В аал въезжал человек на кауром коне, не думая даже сдерживать его. Собаки, поджав хвосты, удрали за юрту. Что за наглец? Мангыр сощурил узкие глаза, вгляделся. Ехал чиновник — на шапке поблескивал шарик. Должно быть, из хошунного управления. Какого бы звания ни был, его полагалось встретить достойно.
Мангыр вернулся в юрту, надел шапку с синим шариком, сдвинул ее на лоб и, поудобнее подобрав под себя ноги, уселся на почетном месте. Весь вид его говорил: нет в округе чиновника старше и важнее меня.

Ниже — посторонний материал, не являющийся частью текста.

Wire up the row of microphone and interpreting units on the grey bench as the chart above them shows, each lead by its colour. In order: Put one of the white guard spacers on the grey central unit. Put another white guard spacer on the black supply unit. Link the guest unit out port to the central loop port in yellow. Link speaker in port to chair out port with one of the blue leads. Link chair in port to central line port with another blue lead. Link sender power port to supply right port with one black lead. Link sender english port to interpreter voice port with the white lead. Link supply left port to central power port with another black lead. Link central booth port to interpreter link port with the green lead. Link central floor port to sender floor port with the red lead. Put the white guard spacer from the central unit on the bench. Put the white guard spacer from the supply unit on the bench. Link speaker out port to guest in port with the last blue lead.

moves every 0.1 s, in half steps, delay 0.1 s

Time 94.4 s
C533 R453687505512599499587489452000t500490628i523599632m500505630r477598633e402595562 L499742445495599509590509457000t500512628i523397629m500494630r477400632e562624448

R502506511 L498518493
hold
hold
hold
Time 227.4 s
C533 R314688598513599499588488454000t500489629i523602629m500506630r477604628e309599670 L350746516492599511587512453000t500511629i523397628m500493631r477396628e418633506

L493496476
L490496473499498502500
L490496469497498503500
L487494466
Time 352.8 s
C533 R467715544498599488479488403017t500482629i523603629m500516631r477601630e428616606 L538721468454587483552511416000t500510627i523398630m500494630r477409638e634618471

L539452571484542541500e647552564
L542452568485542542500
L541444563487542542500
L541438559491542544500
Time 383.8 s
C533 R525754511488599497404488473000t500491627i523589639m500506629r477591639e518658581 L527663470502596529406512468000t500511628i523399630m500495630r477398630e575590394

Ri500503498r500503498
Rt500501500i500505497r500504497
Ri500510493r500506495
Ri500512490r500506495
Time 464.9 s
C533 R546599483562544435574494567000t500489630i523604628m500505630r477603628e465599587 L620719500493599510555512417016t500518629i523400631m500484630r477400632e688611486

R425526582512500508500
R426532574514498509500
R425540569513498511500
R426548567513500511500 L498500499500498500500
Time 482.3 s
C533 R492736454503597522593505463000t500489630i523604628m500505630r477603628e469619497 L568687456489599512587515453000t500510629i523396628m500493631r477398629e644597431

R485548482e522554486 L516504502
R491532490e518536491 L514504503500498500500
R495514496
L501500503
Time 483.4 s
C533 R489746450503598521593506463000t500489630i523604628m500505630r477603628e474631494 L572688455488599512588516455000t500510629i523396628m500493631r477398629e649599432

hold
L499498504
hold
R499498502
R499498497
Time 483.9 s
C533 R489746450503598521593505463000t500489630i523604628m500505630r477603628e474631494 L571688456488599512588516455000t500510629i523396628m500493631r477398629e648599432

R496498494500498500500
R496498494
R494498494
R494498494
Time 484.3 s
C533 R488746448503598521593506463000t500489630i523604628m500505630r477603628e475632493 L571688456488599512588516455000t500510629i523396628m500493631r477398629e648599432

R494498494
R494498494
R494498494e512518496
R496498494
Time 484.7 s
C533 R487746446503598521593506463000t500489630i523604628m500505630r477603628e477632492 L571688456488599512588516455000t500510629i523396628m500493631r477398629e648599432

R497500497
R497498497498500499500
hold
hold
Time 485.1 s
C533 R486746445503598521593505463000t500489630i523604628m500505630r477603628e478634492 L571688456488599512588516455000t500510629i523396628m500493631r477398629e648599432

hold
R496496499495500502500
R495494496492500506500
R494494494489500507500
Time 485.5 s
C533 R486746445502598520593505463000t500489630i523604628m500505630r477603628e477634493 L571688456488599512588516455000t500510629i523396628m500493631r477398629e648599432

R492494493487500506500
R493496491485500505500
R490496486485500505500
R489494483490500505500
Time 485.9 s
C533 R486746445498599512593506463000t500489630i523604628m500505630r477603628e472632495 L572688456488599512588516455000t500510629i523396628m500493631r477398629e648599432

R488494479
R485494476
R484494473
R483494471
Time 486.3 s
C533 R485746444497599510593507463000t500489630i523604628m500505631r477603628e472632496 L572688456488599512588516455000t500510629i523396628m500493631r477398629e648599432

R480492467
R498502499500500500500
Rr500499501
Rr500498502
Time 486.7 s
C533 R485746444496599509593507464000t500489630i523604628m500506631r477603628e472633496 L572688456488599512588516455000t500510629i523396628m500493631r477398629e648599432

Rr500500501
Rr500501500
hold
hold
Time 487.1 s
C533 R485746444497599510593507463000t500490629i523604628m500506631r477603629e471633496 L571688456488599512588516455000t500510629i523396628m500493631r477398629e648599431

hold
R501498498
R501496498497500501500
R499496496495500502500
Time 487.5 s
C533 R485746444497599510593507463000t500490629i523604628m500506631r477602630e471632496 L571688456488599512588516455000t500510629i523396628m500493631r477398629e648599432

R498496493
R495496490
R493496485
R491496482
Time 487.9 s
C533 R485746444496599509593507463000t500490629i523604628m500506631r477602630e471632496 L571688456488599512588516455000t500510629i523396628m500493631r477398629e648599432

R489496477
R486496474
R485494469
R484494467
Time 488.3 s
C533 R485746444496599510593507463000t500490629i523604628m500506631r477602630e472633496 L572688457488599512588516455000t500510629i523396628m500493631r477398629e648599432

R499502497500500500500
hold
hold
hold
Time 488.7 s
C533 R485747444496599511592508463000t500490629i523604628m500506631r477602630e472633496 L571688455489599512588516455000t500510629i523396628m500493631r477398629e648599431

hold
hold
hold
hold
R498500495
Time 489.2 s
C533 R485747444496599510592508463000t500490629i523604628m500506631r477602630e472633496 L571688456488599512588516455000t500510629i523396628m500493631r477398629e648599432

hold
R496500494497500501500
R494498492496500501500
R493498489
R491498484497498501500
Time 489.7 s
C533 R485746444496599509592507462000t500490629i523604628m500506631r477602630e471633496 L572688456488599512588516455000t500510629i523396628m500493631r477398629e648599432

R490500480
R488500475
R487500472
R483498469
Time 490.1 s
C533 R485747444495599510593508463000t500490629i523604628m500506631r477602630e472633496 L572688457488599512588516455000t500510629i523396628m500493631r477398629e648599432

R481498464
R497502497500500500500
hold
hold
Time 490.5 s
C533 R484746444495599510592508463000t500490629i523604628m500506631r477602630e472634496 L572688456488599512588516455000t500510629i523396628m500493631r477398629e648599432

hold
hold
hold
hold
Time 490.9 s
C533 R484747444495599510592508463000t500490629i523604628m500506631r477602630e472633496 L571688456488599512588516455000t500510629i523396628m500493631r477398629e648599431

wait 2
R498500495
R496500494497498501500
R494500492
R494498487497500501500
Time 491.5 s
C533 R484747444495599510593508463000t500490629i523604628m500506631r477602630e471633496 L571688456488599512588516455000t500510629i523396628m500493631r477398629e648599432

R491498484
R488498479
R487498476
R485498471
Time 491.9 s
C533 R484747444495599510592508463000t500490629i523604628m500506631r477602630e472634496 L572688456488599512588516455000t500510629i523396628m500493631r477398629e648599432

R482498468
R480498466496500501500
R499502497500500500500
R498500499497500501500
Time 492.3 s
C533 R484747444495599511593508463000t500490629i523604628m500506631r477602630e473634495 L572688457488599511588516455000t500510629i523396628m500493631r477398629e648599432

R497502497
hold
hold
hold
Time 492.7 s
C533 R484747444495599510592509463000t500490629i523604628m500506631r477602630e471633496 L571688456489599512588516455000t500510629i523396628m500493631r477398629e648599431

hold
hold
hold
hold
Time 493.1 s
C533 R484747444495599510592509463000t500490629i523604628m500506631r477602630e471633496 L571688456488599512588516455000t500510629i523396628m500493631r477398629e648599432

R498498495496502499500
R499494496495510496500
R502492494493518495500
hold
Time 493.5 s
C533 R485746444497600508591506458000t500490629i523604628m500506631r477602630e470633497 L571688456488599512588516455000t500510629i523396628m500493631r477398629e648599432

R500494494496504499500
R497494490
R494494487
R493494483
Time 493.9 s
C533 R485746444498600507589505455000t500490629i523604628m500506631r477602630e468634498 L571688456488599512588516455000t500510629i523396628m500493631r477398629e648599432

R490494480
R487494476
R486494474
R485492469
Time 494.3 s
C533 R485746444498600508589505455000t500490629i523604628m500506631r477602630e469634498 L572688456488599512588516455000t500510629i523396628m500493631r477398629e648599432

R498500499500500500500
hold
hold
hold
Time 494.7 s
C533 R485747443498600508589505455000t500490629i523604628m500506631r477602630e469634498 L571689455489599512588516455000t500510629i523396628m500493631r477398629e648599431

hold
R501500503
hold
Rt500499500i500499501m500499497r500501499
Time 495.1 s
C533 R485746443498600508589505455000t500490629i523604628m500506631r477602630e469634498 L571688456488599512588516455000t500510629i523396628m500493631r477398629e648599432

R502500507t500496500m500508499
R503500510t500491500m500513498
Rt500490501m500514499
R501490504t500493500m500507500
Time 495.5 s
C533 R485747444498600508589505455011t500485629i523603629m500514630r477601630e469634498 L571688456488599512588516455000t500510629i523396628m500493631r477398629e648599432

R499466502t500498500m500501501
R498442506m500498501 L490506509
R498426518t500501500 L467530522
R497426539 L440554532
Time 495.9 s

Отворилась дверь, и на пороге остановился, подбоченясь, чиновник такого же, как сам Мангыр, звания, с синим ша­риком на шапке, сдвинутой на лоб.
Нет, глаза не обманывали. Это был он…
Медленно поднявшись, Мангыр протянул руки для при­ветствия:
— Пожалуйте… Присаживайтесь…
Вошедший все же взялся за руки Мангыра снизу, с уважением.
— Спешу, господин… На войне не знал ни отдыха, ни покоя рядом со смертью. Тороплюсь домой. Не мог я, чей­зен по званию, проехать мимо юрты такого же чейзена. Поговорим после.
Он быстро вышел из юрты, вскочил на коня и помчал вверх по Барыку.
Из пятерых уехавших на войну под Кобдо вернулись чет­веро. Хорек бошка за героизм был пожалован званием чей­зена. Старик Сульдем — это стало известно в тот же день, — тяжелораненный, остался в Кобдо, и никто не знал, жив он или мертв.
У Мангыра голова шла кругом. В долине Барыка, одним с ним воздухом той же реки стал дышать Хорек… чейзен.
В одной конуре двум собакам не жить — раздерутся. Вот когда Мангыр понял, что без дружбы с Ажикаем ему ново­явленного чейзена не перешибить, и теперь, больше чем когда-либо, все зависело от непутевого Чудурукпая.